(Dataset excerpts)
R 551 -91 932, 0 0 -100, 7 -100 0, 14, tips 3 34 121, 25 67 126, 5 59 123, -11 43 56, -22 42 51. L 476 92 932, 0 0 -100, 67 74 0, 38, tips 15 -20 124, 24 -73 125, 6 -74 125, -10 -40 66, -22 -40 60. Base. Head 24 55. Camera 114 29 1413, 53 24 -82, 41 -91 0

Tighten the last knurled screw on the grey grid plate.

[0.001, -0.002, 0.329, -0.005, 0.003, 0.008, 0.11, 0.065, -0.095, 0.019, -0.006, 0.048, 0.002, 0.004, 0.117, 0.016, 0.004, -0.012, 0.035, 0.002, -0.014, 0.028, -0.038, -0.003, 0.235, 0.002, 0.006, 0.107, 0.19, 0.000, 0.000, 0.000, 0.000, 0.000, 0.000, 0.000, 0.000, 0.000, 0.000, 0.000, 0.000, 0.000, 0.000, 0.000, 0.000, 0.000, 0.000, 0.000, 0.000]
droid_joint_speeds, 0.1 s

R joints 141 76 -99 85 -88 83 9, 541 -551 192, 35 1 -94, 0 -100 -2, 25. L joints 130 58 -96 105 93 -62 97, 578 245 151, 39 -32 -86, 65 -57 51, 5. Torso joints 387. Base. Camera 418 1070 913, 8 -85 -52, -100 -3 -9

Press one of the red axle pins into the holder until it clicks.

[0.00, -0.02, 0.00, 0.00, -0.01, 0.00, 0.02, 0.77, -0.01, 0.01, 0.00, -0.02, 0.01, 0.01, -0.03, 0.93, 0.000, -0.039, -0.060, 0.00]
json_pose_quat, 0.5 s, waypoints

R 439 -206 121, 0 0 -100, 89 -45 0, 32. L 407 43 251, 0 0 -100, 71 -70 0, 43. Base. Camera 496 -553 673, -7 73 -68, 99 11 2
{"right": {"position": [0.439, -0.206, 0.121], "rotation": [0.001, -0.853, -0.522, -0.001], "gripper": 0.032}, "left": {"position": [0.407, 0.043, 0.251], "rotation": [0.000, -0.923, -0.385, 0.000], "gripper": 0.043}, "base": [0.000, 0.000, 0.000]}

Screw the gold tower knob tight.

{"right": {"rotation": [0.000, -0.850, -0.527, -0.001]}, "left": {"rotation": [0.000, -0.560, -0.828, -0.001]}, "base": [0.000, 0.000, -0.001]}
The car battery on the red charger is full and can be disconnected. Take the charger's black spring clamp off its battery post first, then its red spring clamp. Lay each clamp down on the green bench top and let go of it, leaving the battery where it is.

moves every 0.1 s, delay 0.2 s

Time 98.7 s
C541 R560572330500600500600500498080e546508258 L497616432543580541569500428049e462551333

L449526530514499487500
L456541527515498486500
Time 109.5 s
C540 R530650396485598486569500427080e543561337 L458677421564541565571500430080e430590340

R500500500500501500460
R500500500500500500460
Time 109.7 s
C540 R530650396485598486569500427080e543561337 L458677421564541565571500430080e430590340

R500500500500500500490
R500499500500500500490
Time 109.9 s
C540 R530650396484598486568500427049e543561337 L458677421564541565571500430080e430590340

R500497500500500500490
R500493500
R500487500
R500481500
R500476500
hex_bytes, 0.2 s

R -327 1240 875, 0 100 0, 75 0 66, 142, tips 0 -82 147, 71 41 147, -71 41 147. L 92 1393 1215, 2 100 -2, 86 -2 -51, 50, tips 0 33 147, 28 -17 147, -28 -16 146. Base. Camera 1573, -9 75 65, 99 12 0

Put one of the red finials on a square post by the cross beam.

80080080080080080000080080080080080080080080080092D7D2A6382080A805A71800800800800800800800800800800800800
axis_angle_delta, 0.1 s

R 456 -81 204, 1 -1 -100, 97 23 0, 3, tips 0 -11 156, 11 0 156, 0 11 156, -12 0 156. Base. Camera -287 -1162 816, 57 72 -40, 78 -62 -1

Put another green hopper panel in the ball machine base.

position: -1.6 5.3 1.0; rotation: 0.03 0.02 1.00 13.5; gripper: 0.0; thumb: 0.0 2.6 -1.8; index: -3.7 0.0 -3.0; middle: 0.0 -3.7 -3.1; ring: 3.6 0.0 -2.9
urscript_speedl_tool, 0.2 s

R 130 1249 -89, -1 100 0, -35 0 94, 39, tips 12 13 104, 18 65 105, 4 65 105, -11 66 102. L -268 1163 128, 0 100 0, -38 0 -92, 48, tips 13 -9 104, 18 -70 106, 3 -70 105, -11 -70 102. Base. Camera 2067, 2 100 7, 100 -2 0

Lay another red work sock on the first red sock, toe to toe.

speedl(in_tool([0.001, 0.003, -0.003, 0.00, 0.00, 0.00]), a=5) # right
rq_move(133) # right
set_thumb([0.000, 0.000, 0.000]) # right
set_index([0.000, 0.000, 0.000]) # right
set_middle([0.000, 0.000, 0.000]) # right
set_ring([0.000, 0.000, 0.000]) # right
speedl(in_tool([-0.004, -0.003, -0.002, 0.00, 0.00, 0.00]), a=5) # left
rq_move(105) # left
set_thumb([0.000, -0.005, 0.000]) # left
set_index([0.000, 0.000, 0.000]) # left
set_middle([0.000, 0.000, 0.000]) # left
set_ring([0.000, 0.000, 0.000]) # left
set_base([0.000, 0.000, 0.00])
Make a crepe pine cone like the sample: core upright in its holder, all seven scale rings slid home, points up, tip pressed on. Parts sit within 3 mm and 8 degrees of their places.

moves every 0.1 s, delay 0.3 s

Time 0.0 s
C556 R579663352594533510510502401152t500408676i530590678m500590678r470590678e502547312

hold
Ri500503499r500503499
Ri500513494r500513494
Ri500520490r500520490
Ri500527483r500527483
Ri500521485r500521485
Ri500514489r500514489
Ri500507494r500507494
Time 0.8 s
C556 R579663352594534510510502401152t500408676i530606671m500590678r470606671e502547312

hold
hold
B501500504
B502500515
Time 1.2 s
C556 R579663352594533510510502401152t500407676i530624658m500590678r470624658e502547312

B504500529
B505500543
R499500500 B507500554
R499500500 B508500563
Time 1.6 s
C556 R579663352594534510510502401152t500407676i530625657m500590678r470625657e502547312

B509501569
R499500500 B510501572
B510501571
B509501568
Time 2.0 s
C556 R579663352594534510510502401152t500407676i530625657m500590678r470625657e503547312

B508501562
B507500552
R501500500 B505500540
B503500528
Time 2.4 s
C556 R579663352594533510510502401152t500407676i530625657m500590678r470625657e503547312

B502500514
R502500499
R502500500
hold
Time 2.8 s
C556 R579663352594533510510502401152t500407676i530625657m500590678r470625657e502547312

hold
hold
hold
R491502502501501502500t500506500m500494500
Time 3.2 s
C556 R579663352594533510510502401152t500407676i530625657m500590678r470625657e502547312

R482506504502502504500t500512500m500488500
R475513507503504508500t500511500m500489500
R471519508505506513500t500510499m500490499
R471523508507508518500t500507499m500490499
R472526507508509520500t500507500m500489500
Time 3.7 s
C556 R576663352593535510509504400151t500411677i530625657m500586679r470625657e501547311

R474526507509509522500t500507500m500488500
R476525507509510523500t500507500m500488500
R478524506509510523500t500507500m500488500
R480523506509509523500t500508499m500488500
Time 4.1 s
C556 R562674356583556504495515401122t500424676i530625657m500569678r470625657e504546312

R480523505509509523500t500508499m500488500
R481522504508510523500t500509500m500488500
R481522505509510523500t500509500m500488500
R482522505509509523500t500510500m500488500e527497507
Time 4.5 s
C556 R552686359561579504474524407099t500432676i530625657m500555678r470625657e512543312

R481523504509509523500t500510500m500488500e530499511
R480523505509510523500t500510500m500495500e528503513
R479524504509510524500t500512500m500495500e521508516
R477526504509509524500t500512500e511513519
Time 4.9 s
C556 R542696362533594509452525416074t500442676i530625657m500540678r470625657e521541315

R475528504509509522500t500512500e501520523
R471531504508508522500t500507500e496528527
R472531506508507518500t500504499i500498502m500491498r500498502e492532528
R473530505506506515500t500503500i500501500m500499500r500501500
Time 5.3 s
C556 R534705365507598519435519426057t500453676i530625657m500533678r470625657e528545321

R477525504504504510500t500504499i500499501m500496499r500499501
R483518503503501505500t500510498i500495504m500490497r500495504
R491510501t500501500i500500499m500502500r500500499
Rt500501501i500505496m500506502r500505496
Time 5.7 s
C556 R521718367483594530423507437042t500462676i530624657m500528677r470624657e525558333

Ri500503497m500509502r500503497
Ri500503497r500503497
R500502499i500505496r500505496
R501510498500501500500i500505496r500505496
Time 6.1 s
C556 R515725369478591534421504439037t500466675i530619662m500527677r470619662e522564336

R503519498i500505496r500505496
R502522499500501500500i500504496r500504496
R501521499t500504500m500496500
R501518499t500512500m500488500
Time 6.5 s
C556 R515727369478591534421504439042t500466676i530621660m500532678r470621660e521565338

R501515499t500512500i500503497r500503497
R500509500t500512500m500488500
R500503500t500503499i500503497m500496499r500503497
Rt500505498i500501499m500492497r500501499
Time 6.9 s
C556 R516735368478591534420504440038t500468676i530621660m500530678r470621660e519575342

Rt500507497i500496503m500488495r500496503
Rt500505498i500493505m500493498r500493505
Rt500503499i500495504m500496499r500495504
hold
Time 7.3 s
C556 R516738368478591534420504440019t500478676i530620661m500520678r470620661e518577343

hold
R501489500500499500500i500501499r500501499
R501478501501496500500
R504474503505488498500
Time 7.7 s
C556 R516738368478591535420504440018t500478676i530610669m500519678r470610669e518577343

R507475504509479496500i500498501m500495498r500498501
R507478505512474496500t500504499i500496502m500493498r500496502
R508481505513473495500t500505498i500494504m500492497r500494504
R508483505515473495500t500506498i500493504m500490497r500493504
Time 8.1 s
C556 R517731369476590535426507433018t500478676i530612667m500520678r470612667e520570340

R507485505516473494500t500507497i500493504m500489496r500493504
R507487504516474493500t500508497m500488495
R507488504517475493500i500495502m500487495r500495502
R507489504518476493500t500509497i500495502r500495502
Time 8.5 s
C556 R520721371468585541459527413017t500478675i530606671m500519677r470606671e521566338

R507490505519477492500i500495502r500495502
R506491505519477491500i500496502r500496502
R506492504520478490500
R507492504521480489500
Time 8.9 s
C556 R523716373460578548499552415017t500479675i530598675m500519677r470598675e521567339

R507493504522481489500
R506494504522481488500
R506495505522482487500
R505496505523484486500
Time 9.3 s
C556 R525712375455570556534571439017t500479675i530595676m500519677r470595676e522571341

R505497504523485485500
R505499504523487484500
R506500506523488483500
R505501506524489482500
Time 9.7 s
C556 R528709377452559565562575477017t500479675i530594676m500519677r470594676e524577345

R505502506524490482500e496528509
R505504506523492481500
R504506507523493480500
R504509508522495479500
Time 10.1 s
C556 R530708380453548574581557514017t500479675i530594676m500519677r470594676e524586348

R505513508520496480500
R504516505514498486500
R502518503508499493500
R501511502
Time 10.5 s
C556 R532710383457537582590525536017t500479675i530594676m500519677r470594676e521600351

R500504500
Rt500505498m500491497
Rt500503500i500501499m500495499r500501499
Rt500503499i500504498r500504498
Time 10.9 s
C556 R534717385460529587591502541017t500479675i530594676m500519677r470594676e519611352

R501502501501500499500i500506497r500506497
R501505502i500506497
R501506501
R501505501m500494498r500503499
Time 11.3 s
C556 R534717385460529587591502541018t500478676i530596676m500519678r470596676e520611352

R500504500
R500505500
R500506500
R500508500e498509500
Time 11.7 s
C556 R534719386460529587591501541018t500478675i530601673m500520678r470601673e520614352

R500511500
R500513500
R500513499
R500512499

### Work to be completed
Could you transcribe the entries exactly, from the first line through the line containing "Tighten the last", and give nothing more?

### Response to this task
R 551 -91 932, 0 0 -100, 7 -100 0, 14, tips 3 34 121, 25 67 126, 5 59 123, -11 43 56, -22 42 51. L 476 92 932, 0 0 -100, 67 74 0, 38, tips 15 -20 124, 24 -73 125, 6 -74 125, -10 -40 66, -22 -40 60. Base. Head 24 55. Camera 114 29 1413, 53 24 -82, 41 -91 0

Tighten the last knurled screw on the grey grid plate.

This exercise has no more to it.